George T. Morgan ¹ Lucas Low ¹ Arul Ramasamy ^1,2,3 Spyros D. Masouros ^1*

• ¹ Department of Bioengineering, Imperial College London, London, United Kingdom
• ² Academic Department of Military Trauma and Orthopaedics, Royal Centre for Defence Medicine, ICT Centre, Birmingham, United Kingdom
• ³ Trauma and Orthopaedics, Milton Keynes Hospital NHS Foundation Trust, Milton Keynes, United Kingdom

Fracture healing is a complex process which sometimes results in non-unions, leading to prolonged disability and high morbidity. Traditional methods of optimizing fracture treatments, such as in vitro benchtop testing and in vivo randomized controlled trials, face limitations, particularly in evaluating the entire healing process. This study introduces a novel, strain-based fracture-healing algorithm designed to predict a wide range of healing outcomes, including both successful unions and non-unions. The algorithm uses principal strains as mechanical stimuli to simulate fracture healing in response to local mechanical environments within the callus region.

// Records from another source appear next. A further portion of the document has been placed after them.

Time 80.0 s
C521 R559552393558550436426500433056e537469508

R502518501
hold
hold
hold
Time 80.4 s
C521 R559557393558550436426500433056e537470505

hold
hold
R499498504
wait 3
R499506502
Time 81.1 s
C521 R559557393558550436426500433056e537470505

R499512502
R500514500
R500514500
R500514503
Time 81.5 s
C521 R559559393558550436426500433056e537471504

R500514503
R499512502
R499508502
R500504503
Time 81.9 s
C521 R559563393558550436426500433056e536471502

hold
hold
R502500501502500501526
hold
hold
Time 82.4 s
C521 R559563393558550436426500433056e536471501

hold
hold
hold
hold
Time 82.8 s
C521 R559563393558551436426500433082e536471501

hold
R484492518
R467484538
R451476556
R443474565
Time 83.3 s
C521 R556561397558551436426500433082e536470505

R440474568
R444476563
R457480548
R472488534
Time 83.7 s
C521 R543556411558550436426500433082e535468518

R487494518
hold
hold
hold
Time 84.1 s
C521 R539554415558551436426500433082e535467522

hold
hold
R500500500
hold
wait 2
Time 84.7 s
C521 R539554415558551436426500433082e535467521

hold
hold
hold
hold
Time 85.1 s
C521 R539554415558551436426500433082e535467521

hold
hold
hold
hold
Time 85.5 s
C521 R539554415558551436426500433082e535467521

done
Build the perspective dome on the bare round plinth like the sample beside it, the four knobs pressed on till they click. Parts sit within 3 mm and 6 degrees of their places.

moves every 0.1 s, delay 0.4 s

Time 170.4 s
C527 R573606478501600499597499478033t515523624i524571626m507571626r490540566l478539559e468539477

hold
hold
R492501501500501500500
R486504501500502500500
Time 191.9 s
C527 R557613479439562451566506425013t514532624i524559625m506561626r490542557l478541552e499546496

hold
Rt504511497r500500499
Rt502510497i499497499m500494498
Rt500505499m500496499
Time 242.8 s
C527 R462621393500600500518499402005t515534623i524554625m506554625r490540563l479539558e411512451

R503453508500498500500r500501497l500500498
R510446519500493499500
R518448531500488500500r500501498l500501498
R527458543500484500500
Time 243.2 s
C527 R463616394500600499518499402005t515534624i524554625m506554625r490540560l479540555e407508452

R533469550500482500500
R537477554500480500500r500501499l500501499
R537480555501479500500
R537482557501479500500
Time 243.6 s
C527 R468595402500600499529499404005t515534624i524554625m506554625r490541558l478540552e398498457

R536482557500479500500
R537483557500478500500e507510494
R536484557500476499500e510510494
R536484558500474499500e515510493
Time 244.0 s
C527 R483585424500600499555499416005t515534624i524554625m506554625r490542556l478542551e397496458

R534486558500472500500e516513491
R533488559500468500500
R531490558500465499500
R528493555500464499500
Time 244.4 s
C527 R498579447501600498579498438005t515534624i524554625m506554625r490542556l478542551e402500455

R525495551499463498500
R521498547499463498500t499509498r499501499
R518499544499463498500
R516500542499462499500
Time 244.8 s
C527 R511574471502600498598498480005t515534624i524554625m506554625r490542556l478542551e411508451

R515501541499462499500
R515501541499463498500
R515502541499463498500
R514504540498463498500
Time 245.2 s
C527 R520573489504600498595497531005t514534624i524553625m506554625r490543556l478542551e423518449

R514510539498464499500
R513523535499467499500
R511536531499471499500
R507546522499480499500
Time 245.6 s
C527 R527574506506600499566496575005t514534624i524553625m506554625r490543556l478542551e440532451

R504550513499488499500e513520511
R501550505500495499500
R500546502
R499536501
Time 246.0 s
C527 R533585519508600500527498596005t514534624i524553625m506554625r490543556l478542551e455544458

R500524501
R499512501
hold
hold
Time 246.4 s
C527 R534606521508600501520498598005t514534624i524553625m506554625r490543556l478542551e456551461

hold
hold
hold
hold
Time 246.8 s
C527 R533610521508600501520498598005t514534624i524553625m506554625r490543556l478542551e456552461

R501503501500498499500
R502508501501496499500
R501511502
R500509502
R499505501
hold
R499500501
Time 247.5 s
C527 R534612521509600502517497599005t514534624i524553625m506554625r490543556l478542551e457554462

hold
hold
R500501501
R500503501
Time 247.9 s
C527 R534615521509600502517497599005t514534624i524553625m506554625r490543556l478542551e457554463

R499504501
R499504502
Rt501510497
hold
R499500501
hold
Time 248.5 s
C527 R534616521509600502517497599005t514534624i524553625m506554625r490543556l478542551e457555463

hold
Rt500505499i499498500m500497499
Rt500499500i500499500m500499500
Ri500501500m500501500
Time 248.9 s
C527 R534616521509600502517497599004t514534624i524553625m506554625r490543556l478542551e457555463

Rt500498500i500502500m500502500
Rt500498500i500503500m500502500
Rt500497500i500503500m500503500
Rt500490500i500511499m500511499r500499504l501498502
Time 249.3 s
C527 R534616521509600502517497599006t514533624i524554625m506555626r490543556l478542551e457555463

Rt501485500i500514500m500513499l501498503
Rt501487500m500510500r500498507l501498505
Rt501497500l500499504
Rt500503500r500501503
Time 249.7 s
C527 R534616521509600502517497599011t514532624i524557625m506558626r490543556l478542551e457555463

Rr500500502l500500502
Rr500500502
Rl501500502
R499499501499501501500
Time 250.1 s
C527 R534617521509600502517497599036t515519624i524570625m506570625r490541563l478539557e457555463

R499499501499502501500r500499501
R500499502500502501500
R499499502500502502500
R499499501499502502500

The model demonstrates good agreement with experimental data from ovine metatarsal osteotomies across six fracture cases with varying gap widths and inter-fragmentary strains, replicates physiological bony growth patterns, and is independent of the initial callus geometry. This computational approach provides a framework for developing new fracture-fixation devices, aid in pre-surgical planning, and optimize rehabilitation strategies.